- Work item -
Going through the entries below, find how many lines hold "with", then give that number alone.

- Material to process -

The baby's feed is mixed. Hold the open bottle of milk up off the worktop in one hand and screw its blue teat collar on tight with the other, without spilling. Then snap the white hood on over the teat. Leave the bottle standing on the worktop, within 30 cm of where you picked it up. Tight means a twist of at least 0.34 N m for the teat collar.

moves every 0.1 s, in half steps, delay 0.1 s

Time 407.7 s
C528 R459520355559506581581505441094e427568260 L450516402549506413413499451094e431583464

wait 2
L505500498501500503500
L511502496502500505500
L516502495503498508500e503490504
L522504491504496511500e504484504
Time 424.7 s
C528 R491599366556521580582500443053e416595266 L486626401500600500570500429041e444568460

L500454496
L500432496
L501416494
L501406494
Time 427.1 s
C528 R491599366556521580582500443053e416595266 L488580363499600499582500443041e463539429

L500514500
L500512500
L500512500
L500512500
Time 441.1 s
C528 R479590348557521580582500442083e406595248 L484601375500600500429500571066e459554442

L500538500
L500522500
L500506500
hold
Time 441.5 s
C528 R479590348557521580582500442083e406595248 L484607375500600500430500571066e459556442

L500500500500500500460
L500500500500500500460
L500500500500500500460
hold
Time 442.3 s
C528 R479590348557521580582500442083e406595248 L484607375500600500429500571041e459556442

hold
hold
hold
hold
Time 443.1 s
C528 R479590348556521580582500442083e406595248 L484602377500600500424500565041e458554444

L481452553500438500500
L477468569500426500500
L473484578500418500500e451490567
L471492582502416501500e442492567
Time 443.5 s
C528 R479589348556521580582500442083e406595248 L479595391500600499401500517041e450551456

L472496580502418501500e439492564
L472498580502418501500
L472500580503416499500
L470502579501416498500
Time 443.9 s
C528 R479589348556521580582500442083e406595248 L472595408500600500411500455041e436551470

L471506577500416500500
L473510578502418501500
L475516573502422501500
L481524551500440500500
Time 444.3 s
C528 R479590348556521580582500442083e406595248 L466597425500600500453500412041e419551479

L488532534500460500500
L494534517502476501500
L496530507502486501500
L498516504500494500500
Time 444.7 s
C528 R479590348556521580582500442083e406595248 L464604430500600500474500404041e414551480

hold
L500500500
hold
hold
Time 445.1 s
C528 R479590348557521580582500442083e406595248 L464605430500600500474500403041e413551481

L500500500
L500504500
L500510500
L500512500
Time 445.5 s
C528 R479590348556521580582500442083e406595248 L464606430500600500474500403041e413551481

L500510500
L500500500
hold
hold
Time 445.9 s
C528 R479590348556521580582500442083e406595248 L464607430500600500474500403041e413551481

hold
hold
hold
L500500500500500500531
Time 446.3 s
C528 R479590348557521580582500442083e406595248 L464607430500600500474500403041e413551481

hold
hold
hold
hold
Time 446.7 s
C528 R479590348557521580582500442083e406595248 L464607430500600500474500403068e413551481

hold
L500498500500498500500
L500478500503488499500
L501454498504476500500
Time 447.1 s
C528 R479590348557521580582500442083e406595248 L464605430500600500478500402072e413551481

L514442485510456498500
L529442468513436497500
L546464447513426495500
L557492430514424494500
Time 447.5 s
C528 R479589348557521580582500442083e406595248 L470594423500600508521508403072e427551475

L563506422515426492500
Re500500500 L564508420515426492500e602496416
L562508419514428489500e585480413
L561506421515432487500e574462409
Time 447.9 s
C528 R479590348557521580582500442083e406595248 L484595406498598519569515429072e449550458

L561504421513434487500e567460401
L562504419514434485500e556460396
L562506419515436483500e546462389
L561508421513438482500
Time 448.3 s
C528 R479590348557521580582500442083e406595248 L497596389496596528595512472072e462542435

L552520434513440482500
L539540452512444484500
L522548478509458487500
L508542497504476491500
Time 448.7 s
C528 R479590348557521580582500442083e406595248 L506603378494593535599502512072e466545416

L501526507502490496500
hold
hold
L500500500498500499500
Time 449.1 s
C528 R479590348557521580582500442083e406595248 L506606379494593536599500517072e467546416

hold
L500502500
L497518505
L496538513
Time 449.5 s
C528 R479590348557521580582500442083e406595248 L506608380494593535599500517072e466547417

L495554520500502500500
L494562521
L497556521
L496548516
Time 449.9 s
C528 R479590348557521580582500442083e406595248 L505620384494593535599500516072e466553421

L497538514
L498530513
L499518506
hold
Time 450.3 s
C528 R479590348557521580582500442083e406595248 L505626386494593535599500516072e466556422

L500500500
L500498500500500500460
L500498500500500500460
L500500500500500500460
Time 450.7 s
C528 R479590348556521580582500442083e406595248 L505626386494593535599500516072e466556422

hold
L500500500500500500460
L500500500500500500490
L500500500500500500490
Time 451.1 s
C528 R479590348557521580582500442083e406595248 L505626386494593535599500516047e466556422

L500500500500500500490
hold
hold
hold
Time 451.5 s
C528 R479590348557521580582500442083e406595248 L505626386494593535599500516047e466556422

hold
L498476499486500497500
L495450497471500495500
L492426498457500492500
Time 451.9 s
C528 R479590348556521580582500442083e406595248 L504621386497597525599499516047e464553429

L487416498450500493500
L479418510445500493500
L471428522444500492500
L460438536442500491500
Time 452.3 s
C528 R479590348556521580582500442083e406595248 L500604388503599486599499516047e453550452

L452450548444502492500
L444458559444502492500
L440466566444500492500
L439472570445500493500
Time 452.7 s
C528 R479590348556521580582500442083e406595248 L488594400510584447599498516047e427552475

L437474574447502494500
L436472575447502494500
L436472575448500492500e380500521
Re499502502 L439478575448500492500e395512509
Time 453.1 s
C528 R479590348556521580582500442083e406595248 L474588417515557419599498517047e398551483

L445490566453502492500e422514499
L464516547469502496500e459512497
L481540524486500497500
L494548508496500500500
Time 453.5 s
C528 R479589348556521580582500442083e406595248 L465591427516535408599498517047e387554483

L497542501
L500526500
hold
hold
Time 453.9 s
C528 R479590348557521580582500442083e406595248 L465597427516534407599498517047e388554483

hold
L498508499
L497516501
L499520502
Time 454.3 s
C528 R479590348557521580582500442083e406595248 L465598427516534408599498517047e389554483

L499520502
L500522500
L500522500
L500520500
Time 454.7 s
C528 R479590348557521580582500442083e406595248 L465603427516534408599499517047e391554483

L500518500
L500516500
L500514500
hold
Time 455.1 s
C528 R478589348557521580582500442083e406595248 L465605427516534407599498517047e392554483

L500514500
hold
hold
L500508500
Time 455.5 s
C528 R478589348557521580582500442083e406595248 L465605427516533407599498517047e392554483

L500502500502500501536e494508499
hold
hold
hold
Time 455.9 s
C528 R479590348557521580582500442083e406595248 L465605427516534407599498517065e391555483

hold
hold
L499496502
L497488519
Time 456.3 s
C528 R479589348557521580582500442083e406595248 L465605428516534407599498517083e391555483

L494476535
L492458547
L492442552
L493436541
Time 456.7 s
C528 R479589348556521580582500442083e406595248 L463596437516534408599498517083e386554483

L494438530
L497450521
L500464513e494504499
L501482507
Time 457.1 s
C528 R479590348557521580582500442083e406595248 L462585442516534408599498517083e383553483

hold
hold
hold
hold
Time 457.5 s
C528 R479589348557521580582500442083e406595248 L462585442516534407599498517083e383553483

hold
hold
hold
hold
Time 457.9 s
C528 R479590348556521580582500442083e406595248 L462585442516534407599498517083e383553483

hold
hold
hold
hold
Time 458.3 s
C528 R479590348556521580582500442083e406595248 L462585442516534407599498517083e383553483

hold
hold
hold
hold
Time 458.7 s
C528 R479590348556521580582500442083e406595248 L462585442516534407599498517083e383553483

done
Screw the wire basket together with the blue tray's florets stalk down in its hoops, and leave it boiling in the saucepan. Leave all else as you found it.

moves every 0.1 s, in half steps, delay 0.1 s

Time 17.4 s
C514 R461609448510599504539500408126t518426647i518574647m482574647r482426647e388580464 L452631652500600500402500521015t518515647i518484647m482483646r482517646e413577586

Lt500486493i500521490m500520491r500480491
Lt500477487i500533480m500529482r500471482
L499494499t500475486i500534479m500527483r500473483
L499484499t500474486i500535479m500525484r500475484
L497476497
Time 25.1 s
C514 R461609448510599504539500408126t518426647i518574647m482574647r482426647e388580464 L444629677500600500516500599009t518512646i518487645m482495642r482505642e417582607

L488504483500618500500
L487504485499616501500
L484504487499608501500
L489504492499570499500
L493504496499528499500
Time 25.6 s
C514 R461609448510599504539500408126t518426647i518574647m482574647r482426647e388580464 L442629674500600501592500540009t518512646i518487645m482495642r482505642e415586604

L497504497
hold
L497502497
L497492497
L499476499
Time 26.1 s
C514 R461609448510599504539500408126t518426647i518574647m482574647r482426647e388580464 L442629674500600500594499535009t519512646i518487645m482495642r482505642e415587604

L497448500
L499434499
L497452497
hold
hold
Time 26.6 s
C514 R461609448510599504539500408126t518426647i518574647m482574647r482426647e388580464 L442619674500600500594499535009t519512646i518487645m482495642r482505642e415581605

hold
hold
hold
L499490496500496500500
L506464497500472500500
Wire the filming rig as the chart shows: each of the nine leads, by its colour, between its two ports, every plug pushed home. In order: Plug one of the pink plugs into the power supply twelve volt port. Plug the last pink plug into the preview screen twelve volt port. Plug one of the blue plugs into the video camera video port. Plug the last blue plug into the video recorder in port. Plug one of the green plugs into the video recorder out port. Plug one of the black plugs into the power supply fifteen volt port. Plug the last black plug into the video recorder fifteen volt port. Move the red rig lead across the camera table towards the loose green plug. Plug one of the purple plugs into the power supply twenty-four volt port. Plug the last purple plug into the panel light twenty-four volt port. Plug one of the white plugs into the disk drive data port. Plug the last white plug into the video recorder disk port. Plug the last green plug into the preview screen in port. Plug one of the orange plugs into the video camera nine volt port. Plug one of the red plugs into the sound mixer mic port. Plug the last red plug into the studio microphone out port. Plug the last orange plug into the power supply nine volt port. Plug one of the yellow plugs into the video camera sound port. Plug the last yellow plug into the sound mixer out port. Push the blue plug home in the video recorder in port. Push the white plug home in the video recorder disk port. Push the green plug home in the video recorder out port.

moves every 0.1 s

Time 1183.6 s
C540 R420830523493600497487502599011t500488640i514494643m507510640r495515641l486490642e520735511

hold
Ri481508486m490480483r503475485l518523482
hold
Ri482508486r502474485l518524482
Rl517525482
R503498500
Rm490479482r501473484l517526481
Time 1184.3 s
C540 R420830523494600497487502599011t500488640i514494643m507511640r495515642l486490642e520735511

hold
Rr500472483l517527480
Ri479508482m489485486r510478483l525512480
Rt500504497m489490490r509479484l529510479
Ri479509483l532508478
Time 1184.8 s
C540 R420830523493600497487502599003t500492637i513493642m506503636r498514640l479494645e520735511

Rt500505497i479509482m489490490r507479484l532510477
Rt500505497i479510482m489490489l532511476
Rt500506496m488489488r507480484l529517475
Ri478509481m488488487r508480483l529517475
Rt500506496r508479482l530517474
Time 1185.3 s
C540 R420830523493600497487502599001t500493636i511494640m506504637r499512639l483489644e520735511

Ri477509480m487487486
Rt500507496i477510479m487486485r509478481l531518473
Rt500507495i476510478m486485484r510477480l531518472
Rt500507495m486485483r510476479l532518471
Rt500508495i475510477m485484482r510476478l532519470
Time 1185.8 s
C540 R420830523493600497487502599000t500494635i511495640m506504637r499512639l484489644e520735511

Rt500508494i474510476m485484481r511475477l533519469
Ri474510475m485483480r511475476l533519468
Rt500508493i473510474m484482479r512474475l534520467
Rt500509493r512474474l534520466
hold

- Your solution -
2